L'idée originale du privilège immunitaire n'était pas complètement hors de propos, a déclaré Michal Schwartz, professeur de neuroimmunologie à l'Institut Weizmann des Sciences en Israël. La définition du terme avait juste besoin d'être révisée. Le système immunitaire gère le cerveau différemment des autres tissus, mais le surveille toujours.

Maintenant que nous savons que le cerveau n'est pas complètement séquestré du système immunitaire, de nouvelles questions se posent, a déclaré Schwartz. Les maladies neurologiques peuvent être causées par des dysfonctionnements dans la communication entre le cerveau et le système immunitaire, plutôt que par des problèmes dans le cerveau. Selon Rustenhoven, les sinus duraux offrent à la fois un lieu d'étude de maladies comme la sclérose en plaques ou même la maladie d'Alzheimer et une cible potentielle pour les traitements.

Autrement dit, si tout cela est vrai chez les humains. Comme Shirai et de nombreux chercheurs en neuroimmunologie, l'équipe de l'Université de Washington a mené ses expériences sur des souris. Mais les chercheurs ont confirmé plusieurs de leurs principales découvertes dans les tissus humains post-mortem. Et ils ont noté que la structure qui canalise le liquide céphalo-rachidien hors du cerveau chez l'homme est très similaire à la structure chez la souris. Scott Muller, microbiologiste et immunologiste à l'Université de Melbourne, a convenu que les mouvements et les rôles des types de cellules immunitaires s'alignent généralement chez les deux mammifères.

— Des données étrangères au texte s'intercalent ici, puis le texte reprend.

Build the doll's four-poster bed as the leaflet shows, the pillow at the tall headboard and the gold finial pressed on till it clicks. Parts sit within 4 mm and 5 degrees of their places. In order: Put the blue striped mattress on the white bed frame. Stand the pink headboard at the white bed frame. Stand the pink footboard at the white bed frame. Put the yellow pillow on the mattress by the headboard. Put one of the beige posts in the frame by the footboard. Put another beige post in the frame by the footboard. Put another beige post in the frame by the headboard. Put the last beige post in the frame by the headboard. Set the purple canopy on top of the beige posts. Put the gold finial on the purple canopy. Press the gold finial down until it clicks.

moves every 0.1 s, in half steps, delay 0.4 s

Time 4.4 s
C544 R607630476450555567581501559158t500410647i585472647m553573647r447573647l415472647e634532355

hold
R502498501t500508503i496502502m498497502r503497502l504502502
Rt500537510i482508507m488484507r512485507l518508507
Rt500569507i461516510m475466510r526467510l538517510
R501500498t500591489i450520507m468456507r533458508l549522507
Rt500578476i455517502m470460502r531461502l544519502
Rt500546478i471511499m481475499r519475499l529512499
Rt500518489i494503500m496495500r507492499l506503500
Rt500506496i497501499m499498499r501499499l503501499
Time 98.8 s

Les nouvelles découvertes aident à clarifier un détail de l'étude de Shirai sur la souris de 1921 qui n'a jamais bien répondu à la notion naïve de privilège immunitaire. Shirai a découvert que les tumeurs survivaient et se développaient lorsqu'elles étaient implantées à certains endroits dans le cerveau de souris. Mais lorsque Shirai a placé des tumeurs juste à côté des ventricules - maintenant connus pour être les endroits où le cerveau produit le fluide qui transporte les antigènes vers les cellules immunitaires - les tumeurs n'ont pas survécu. La nouvelle étude aide à expliquer pourquoi: les tumeurs proches des ventricules ont expulsé de nombreux antigènes vers les bords du cerveau, ce qui a provoqué une forte réponse immunitaire. Les tumeurs les plus éloignées ont éliminé moins d'antigènes, ce qui a provoqué une réponse immunitaire faible, que la tumeur pouvait surmonter.

En d'autres termes, la surveillance du cerveau par le système immunitaire est un peu inégale - un inconvénient de l'équilibre que l'évolution a réalisé. «C'est peut-être un compromis nécessaire», a déclaré Rustenhoven.